6x 3TB RAID6 - one disk dying, what to do?

  • Hello forum,


    I'm running OMV 5.6.21 with 6x 3TB drives in a RAID 6.

    I have three backups (1 full backup, 2 backups from important data).


    One of the RAID6 drives is reporting:

    • 197 Current_Pending_Sector -O--CK 200 200 000 - 27
    • 198 Offline_Uncorrectable ----CK 200 200 000 - 1

    The drive was a long time stable at 13 pending sectors but today I get the message that the amount of sectors doubled.
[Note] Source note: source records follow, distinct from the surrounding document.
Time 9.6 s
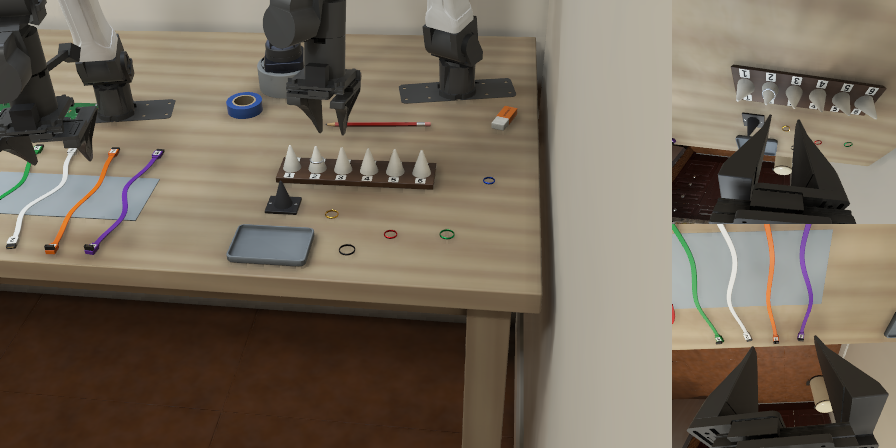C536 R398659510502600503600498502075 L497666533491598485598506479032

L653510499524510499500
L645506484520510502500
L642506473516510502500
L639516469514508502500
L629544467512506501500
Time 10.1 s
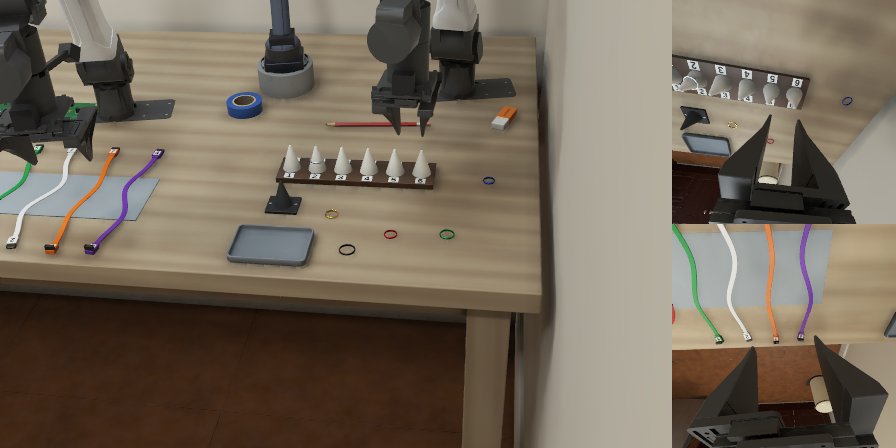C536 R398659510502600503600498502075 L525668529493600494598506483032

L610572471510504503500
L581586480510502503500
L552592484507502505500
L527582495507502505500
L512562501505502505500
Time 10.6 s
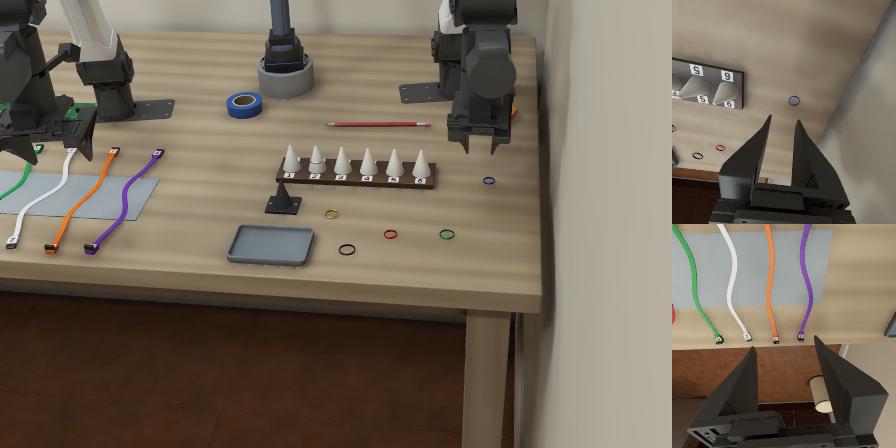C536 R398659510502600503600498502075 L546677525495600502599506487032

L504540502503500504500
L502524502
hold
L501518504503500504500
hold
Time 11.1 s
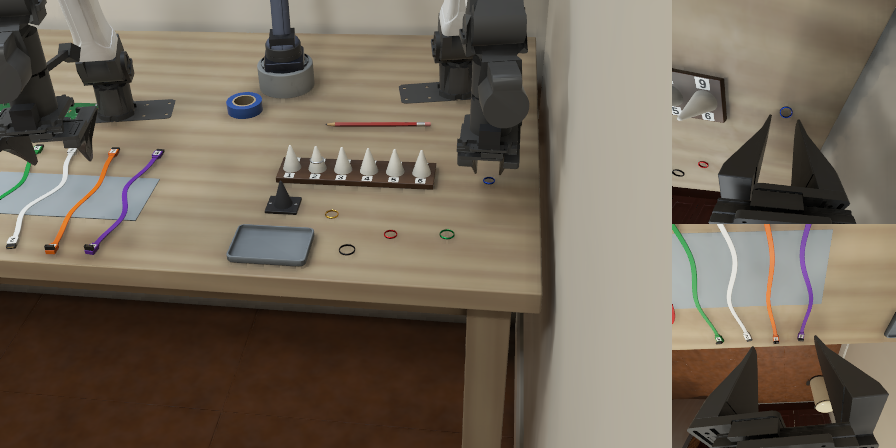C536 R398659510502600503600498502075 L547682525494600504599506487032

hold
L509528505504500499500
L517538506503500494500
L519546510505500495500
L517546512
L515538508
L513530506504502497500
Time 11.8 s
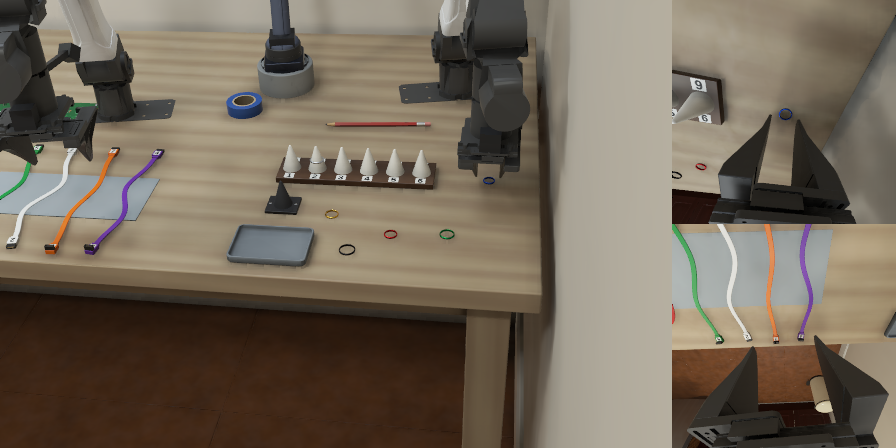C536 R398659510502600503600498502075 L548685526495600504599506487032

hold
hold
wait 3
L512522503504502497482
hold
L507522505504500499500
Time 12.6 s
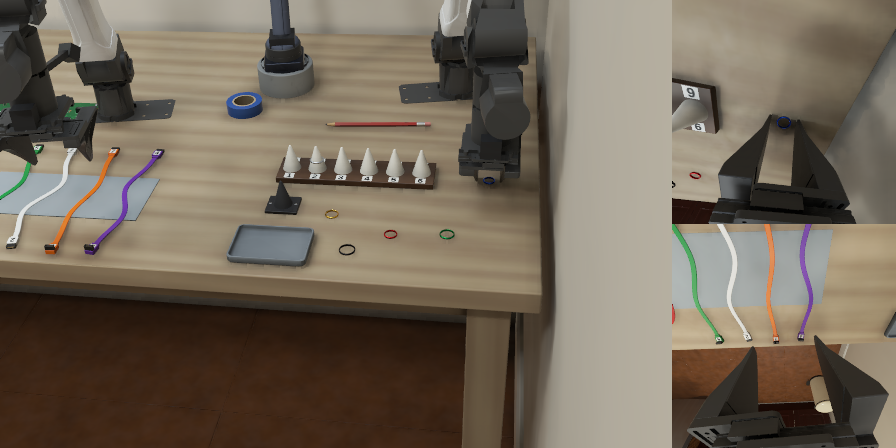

    Can I shutdown the NAS and remove the drive and the array runs then as RAID 5?

    Or what would you do?


    Thanks in advance!

  • yes, you can stop your NAS , remove dying HD and restart your NAS, and your data must be accesible.

  • If the drive hasn't failed i.e. the raid still shows as clean then all this can be done in the GUI, do not just remove the drive mdadm (software raid) is not hot swap

    Raid is not a backup! Would you go skydiving without a parachute?


    OMV 5x amd64 running on an HP N54L Microserver

  • Thanks for your answer and the hint I found the option in the GUI to remove drives from the RAID array. Does it make sense to remove the suspicious drive yet or should I wait until die GUI shows me in the RAID section anything different to "clean"? In the SMART section the suspicious drive has already a red light.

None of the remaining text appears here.